Betty Askins nodded along with Washington. Warren Eddings scowled at his hands folded in his lap.

“Yeah, that’s not good.” A dead white woman by the all-Negro Uhuru Community was trouble.

Washington continued, “We don’t know what happened yet, but it doesn’t really matter, does it?”

Frings shook his head. It didn’t. Frings knew how perception worked in the City. Anticommunists and the blue press would make lurid speculations, and these would be digested by many people as unquestioned truth. The Uhuru Community, he thought, would burn.

Betty spoke. She was younger than the two men and attractive in a finishing-school sort of way; her hair in a chaste bob. “We have people trying to find out if it was someone in the Community that did this. We can’t rule it out, but …”

“What would a white girl be doing there?” Frings said.

“Exactly,” agreed Washington.

“Working girl?”

Betty Askins looked down at the table, embarrassed.

Washington said, “Could be. But our understanding”—he looked uncomfortably at Betty—“is that … this type of commerce is generally kept within the Community.”

Frings nodded.

Warren Eddings wore a skullcap. He had high cheekbones and a narrow patch of beard that hung a couple of inches below his chin. His voice was low and controlled. “This is a setup, white folks putting this on the Community.”

Washington looked pained. “Frank, I realize this might put you in an awkward position.”

Frings’s pulse hammered in his ears. “Jesus, Mel, I don’t know why you say that.” Why was he here?

Eddings and Betty looked to Washington. “We need this to be kept quiet.”

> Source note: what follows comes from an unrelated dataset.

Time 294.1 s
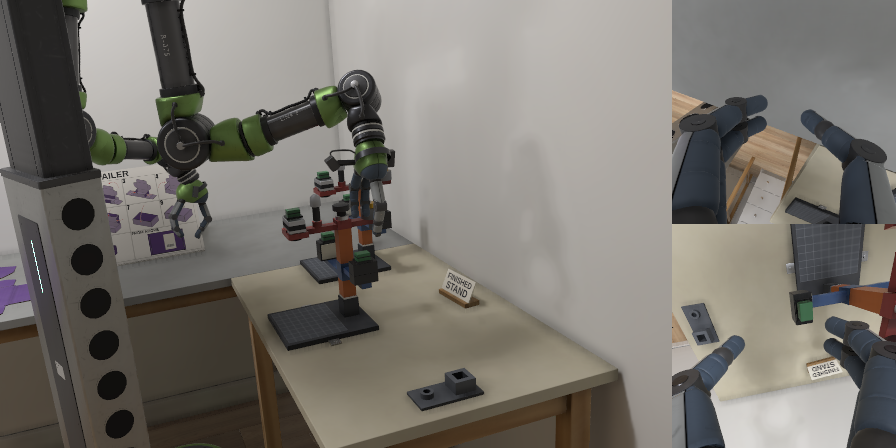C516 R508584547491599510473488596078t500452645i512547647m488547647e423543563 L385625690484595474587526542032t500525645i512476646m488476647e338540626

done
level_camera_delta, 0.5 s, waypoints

They’d said that. “That’s going to be difficult.”

Washington said, “I’m afraid I’m not getting to the point. We need this situation taken care of. We can’t let this crime be associated with the Uhuru Community. The Community’s the most successful Negro endeavor in this City’s history. Its existence is at stake. You know that white folks won’t tolerate the Community if this news gets out. They won’t. And I’m worried that, like Warren said, this is a setup, specifically to put the Community at risk.”

Frings nodded. “I get the situation. I’m not clear what you think I can do about it, though.”

“We’d like you to talk to someone on the force, convince them to alter the circumstances of the body’s … disposition.”

“Wait a second. If I’m hearing you right, you want to move the body?” Frings was incredulous. “Why didn’t you just do it yourself; keep it simple?”

Eddings snorted a cynical laugh.

Washington removed his glasses and rubbed the lenses on the front of his shirt. Rivulets of sweat eased down his temples. “We thought about that. Two reasons we didn’t. First, we feared that if someone had, in fact, planted the body in the Community, they might have in some way documented this fact and our moving the body would simply further implicate the Community in the crime. Second, we want a police investigation.”

Frings ran his fingers back through his hair and pulled them away wet. “Really? You want the police to doctor the crime scene to absolve the Uhuru Community but also conduct an actual investigation into the crime? That’s your plan?”

There was a pause before Betty said, “Yes. And we’d like you to make it happen.”